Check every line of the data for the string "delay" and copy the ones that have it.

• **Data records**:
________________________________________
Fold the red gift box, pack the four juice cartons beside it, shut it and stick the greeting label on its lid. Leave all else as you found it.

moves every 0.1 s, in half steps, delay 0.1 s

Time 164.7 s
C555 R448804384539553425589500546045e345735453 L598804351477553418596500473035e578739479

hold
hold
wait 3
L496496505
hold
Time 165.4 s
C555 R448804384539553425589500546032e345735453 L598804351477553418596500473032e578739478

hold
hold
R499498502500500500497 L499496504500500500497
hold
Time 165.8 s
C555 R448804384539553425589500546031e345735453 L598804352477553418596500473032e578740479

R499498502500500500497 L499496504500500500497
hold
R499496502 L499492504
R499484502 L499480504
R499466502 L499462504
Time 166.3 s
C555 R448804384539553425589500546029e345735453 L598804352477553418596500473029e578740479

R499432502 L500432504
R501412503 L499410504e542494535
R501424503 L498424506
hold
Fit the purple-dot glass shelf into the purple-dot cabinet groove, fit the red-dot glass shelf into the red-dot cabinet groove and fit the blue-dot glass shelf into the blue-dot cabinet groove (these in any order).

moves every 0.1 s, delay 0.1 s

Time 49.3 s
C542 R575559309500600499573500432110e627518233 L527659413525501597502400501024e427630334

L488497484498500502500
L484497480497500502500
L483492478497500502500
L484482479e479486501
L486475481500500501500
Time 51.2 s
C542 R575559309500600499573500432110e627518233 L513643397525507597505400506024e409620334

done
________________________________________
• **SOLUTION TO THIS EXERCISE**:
moves every 0.1 s, in half steps, delay 0.1 s
moves every 0.1 s, delay 0.1 s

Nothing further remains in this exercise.